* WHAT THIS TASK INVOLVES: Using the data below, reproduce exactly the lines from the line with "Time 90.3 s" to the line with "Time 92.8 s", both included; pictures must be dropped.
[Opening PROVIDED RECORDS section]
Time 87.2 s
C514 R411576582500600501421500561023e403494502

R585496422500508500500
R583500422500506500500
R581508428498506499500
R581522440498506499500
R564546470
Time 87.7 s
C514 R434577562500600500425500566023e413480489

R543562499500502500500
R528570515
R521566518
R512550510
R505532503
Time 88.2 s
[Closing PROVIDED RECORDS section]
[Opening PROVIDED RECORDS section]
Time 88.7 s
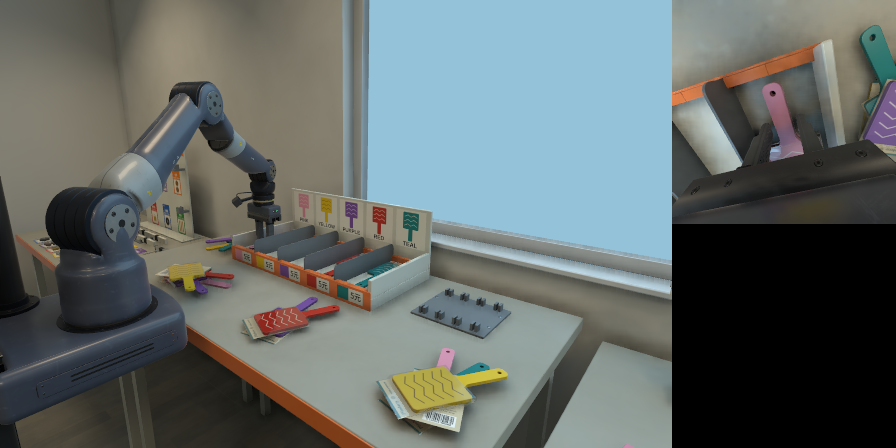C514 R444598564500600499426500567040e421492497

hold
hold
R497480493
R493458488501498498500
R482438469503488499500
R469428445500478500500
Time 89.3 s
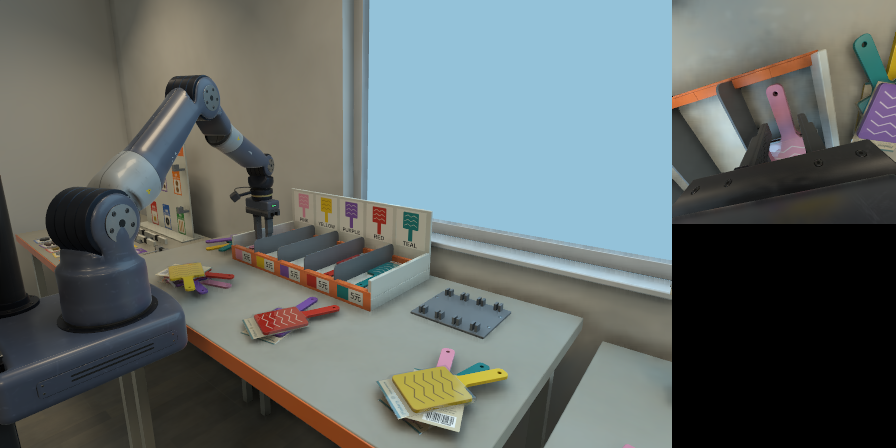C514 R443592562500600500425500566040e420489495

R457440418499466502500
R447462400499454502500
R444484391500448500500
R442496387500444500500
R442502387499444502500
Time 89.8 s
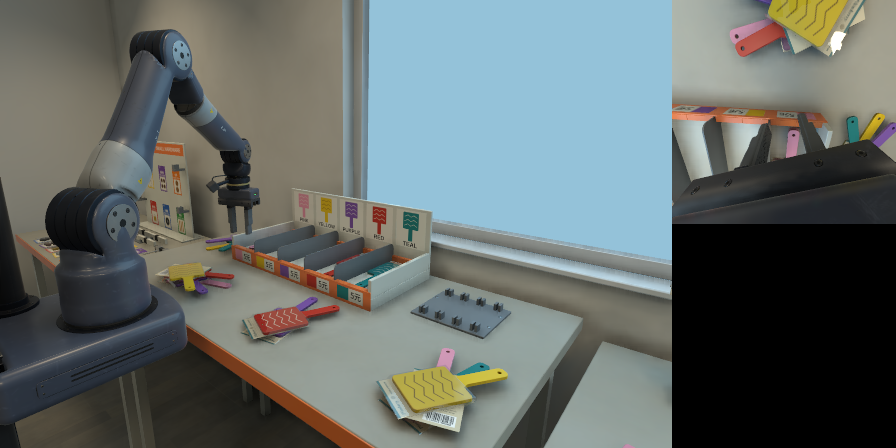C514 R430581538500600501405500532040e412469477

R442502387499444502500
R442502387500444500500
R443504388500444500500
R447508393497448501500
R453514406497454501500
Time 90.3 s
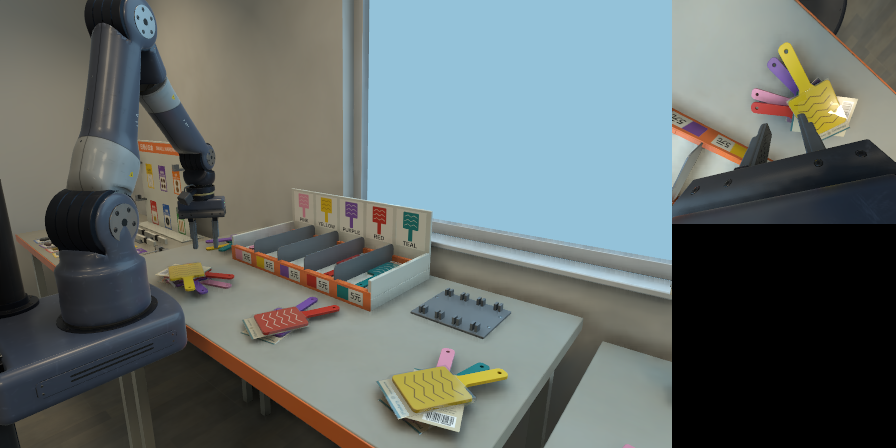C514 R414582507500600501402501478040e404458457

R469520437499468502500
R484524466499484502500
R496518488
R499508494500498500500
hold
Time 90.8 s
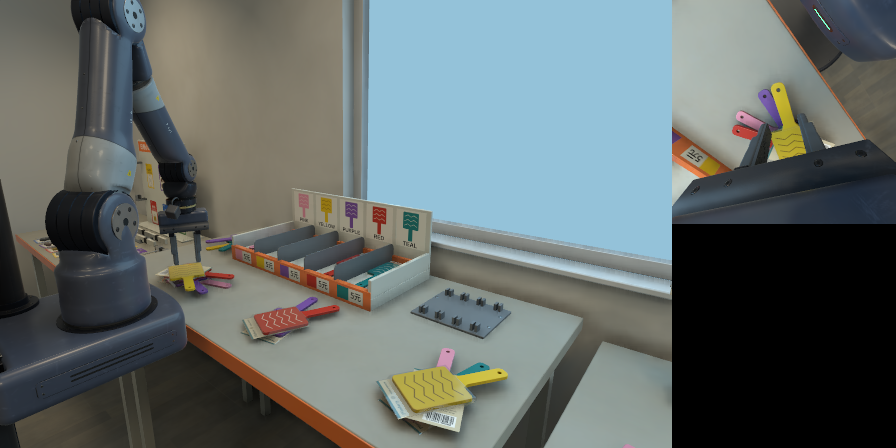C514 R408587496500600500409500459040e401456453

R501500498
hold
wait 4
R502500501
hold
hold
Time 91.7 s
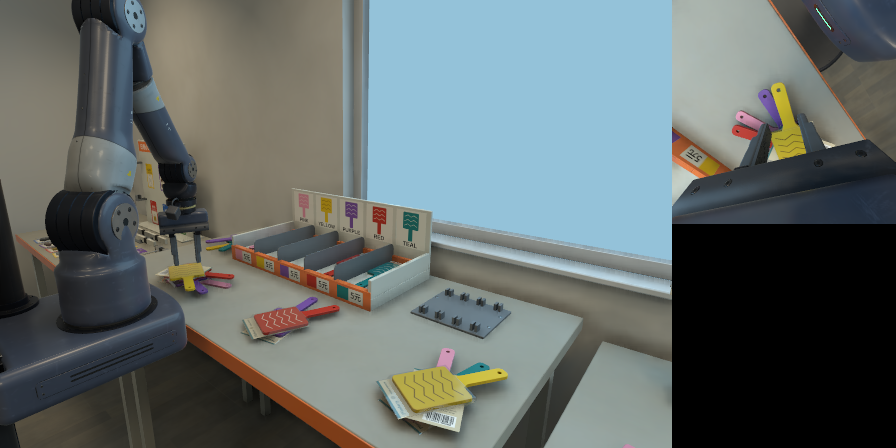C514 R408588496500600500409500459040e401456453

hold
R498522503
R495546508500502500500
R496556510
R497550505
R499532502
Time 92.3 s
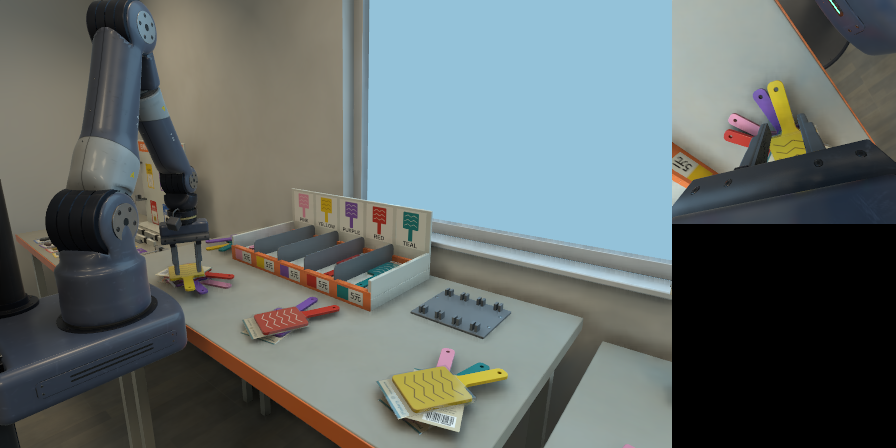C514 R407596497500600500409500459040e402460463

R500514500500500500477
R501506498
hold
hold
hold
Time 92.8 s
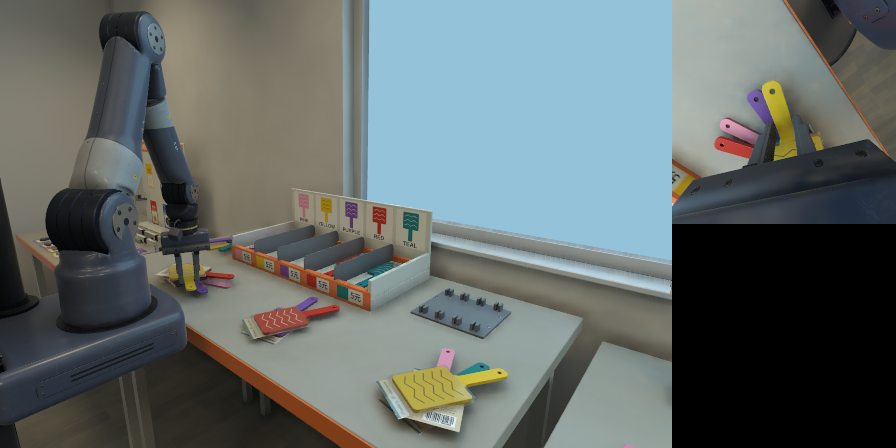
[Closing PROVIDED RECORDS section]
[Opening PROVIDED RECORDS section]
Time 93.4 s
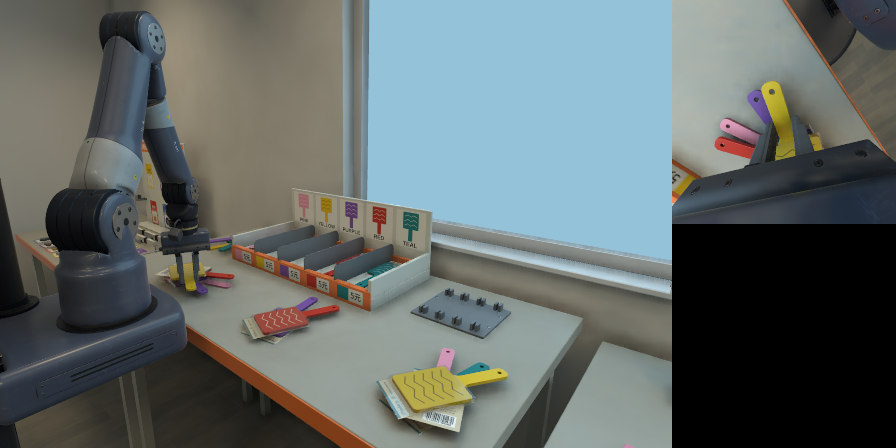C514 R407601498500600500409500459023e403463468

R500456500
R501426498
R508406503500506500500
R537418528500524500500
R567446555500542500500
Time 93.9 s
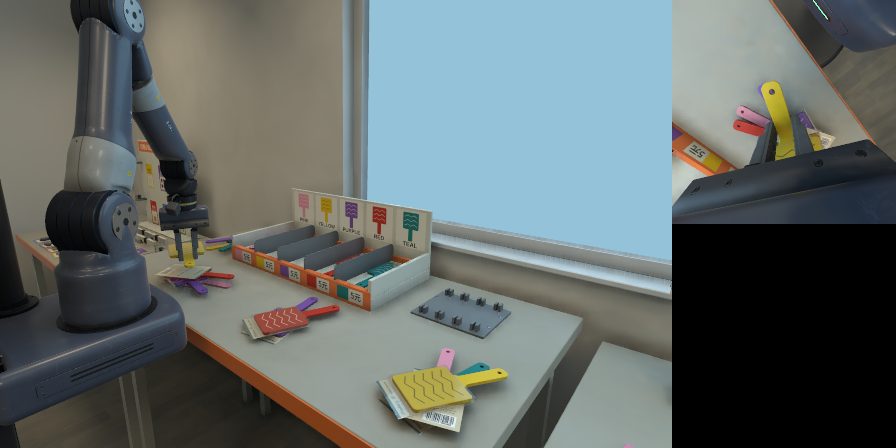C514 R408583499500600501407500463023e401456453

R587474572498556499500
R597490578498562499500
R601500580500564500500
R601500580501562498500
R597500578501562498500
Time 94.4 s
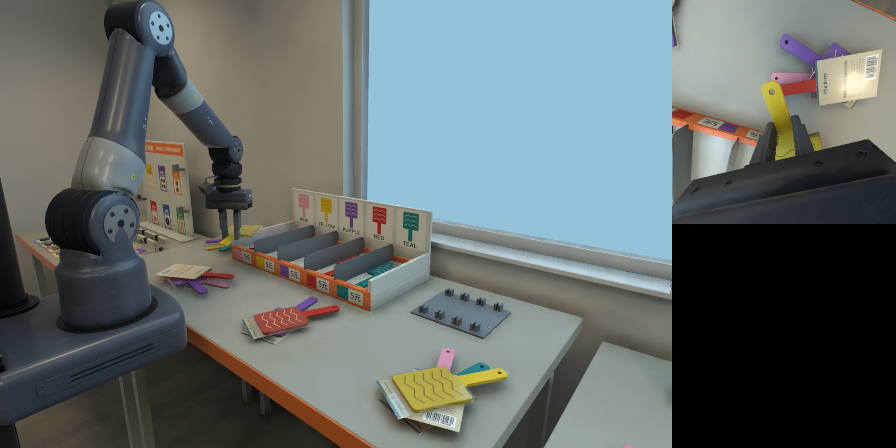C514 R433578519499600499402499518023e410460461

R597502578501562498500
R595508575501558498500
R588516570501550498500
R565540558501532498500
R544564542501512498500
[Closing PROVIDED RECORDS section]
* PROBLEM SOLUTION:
Time 90.3 s
C514 R414582507500600501402501478040e404458457

R469520437499468502500
R484524466499484502500
R496518488
R499508494500498500500
hold
Time 90.8 s
C514 R408587496500600500409500459040e401456453

R501500498
hold
wait 4
R502500501
hold
hold
Time 91.7 s
C514 R408588496500600500409500459040e401456453

hold
R498522503
R495546508500502500500
R496556510
R497550505
R499532502
Time 92.3 s
C514 R407596497500600500409500459040e402460463

R500514500500500500477
R501506498
hold
hold
hold
Time 92.8 s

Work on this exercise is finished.